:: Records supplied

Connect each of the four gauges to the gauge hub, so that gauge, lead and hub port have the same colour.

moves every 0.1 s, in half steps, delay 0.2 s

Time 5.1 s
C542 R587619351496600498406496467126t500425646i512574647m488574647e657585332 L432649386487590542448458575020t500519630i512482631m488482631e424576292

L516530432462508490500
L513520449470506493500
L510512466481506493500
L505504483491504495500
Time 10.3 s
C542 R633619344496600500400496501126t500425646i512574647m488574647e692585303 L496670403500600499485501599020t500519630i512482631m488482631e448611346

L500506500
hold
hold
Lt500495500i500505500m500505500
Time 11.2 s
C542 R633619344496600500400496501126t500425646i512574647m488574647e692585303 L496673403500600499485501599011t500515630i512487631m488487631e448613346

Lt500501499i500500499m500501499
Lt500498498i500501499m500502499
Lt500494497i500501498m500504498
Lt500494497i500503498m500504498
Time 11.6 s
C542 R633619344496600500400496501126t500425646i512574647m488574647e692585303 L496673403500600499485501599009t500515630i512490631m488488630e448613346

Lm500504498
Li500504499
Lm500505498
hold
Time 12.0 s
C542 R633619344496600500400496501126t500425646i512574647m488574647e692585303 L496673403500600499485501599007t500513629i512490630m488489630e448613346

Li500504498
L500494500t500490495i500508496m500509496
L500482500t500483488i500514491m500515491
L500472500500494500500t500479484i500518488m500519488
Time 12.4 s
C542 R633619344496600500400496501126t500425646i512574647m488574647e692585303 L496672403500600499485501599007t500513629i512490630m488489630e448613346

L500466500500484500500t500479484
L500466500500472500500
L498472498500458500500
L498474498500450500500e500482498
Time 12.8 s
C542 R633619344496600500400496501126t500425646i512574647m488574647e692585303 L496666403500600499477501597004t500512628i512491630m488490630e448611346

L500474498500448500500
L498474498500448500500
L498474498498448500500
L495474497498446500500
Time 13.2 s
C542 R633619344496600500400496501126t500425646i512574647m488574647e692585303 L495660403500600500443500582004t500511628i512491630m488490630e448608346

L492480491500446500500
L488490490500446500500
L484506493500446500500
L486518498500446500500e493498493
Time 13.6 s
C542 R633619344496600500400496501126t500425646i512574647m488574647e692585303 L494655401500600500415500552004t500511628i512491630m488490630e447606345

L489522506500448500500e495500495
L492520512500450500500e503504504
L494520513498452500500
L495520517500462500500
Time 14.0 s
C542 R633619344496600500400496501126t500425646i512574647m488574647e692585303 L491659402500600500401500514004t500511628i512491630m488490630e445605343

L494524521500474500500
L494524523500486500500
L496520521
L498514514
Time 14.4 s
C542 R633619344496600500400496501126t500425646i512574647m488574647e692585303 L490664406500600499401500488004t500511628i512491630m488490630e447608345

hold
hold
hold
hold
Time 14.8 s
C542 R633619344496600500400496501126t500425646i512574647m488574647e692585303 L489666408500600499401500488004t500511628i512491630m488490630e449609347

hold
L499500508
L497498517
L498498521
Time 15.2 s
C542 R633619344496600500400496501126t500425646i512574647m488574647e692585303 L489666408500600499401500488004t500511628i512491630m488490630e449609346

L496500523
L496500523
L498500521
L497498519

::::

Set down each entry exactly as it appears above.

Connect each of the four gauges to the gauge hub, so that gauge, lead and hub port have the same colour.

moves every 0.1 s, in half steps, delay 0.2 s

Time 5.1 s
C542 R587619351496600498406496467126t500425646i512574647m488574647e657585332 L432649386487590542448458575020t500519630i512482631m488482631e424576292

L516530432462508490500
L513520449470506493500
L510512466481506493500
L505504483491504495500
Time 10.3 s
C542 R633619344496600500400496501126t500425646i512574647m488574647e692585303 L496670403500600499485501599020t500519630i512482631m488482631e448611346

L500506500
hold
hold
Lt500495500i500505500m500505500
Time 11.2 s
C542 R633619344496600500400496501126t500425646i512574647m488574647e692585303 L496673403500600499485501599011t500515630i512487631m488487631e448613346

Lt500501499i500500499m500501499
Lt500498498i500501499m500502499
Lt500494497i500501498m500504498
Lt500494497i500503498m500504498
Time 11.6 s
C542 R633619344496600500400496501126t500425646i512574647m488574647e692585303 L496673403500600499485501599009t500515630i512490631m488488630e448613346

Lm500504498
Li500504499
Lm500505498
hold
Time 12.0 s
C542 R633619344496600500400496501126t500425646i512574647m488574647e692585303 L496673403500600499485501599007t500513629i512490630m488489630e448613346

Li500504498
L500494500t500490495i500508496m500509496
L500482500t500483488i500514491m500515491
L500472500500494500500t500479484i500518488m500519488
Time 12.4 s
C542 R633619344496600500400496501126t500425646i512574647m488574647e692585303 L496672403500600499485501599007t500513629i512490630m488489630e448613346

L500466500500484500500t500479484
L500466500500472500500
L498472498500458500500
L498474498500450500500e500482498
Time 12.8 s
C542 R633619344496600500400496501126t500425646i512574647m488574647e692585303 L496666403500600499477501597004t500512628i512491630m488490630e448611346

L500474498500448500500
L498474498500448500500
L498474498498448500500
L495474497498446500500
Time 13.2 s
C542 R633619344496600500400496501126t500425646i512574647m488574647e692585303 L495660403500600500443500582004t500511628i512491630m488490630e448608346

L492480491500446500500
L488490490500446500500
L484506493500446500500
L486518498500446500500e493498493
Time 13.6 s
C542 R633619344496600500400496501126t500425646i512574647m488574647e692585303 L494655401500600500415500552004t500511628i512491630m488490630e447606345

L489522506500448500500e495500495
L492520512500450500500e503504504
L494520513498452500500
L495520517500462500500
Time 14.0 s
C542 R633619344496600500400496501126t500425646i512574647m488574647e692585303 L491659402500600500401500514004t500511628i512491630m488490630e445605343

L494524521500474500500
L494524523500486500500
L496520521
L498514514
Time 14.4 s
C542 R633619344496600500400496501126t500425646i512574647m488574647e692585303 L490664406500600499401500488004t500511628i512491630m488490630e447608345

hold
hold
hold
hold
Time 14.8 s
C542 R633619344496600500400496501126t500425646i512574647m488574647e692585303 L489666408500600499401500488004t500511628i512491630m488490630e449609347

hold
L499500508
L497498517
L498498521
Time 15.2 s
C542 R633619344496600500400496501126t500425646i512574647m488574647e692585303 L489666408500600499401500488004t500511628i512491630m488490630e449609346

L496500523
L496500523
L498500521
L497498519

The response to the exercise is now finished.